Manteca de cerdo, no manteca vegetal, es la diferencia entre auténtica y aproximada. La grasa vegetal sabe plana y no lleva el color de achiote de la misma manera.
No saltar batir la masa durante los 5 minutos completos — la masa poco batida cocina densa y gomosa. La masa adecuadamente batida flota cuando se cae en un vaso de agua.
Estilo León añade rebanadas de tomate y salta las pasas.
Versión urbana de Managua usa salsa de tomate licuada en la masa para un color más rojo.
Vegetariano: reemplazar cerdo con una rebanada gruesa de calabaza y añadir una ramita de hierbabuena extra.
Tamales envueltos guardan 5 días refrigerados. Re-cocinar al vapor 25 minutos para revivir. Congelar hasta 3 meses; cocinar desde congeladas, añadiendo 45 minutos.
Nacatamales descienden de paquetes precolombinos de maíz y juego de Nahua y Chorotega documentados en toda Mesoamérica antes del contacto español. La adición española de cerdo, pasas, y aceitunas — ingredientes mediterráneos — transformó el tamal indígena en la forma festiva que los nicaragüenses comen hoy, establecida en su forma actual por el siglo XVIII en León y Granada colonial.
Dos causas comunes — no batiste suficiente aire en la mezcla de manteca-masa (debe ser esponjosa como masa de pastel), o tu vapor se ejecutó bajo y la masa se cocinó demasiado lentamente. Batir 5 minutos mínimo y verificar agua cada 45 minutos.
Puedes pero cambia el plato — las hojas de plátano imparten un aroma tipo té que es parte de la identidad del nacatamal. Las hojas de maíz dan un carácter más mexicano. Si debes, envolver doble y añadir unos gotas de humo líquido para imitar el sabor de la hoja.

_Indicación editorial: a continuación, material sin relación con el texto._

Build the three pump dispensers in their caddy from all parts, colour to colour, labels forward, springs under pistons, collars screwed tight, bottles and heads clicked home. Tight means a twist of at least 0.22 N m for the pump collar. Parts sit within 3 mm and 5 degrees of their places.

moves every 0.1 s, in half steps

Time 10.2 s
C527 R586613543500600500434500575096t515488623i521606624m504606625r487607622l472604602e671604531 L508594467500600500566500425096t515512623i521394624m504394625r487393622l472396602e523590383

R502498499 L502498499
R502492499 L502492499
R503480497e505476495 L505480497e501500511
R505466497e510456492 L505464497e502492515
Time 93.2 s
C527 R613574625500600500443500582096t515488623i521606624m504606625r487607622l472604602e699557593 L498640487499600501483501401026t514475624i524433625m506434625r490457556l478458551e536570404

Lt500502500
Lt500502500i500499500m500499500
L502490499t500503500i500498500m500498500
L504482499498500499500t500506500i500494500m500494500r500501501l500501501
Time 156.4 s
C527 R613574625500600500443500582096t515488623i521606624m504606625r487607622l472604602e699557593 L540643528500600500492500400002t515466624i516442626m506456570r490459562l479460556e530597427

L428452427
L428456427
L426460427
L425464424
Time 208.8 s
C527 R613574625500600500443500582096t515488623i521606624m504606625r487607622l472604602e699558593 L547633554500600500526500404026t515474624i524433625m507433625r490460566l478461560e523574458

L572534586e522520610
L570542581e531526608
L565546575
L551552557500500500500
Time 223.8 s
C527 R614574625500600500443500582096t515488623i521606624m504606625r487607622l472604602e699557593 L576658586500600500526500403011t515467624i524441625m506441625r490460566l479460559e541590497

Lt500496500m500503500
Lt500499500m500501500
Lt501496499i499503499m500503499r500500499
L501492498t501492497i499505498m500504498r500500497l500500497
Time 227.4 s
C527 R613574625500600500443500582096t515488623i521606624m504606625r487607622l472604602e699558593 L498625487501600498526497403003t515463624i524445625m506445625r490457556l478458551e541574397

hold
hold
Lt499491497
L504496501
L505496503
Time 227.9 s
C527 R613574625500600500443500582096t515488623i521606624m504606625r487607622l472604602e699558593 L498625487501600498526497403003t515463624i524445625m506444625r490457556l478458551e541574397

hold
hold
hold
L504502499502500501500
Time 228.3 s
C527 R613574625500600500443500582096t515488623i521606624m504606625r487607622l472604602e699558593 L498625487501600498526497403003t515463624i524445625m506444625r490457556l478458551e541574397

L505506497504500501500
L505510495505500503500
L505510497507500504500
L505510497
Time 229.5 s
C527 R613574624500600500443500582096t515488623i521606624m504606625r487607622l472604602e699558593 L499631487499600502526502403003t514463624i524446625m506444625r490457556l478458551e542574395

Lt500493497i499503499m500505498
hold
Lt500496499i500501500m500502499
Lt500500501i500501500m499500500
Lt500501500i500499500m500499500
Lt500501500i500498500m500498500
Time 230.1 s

Los tamales mexicanos son pequeños (80–120 g), envueltos en hojas de maíz, y cocidos al vapor 1 hora. Los nacatamales son enormes (400–500 g), envueltos en hojas de plátano, contienen arroz e hierbabuena, y se cocinan al vapor 3 horas. Son casi una comida y media cada uno.
Mezclar partes iguales de jugo de naranja fresco y jugo de limón fresco con una pizca de cáscara de naranja. La combinación imita la agridulce amargura de la naranja agria de Sevilla usada en la cocina nicaragüense.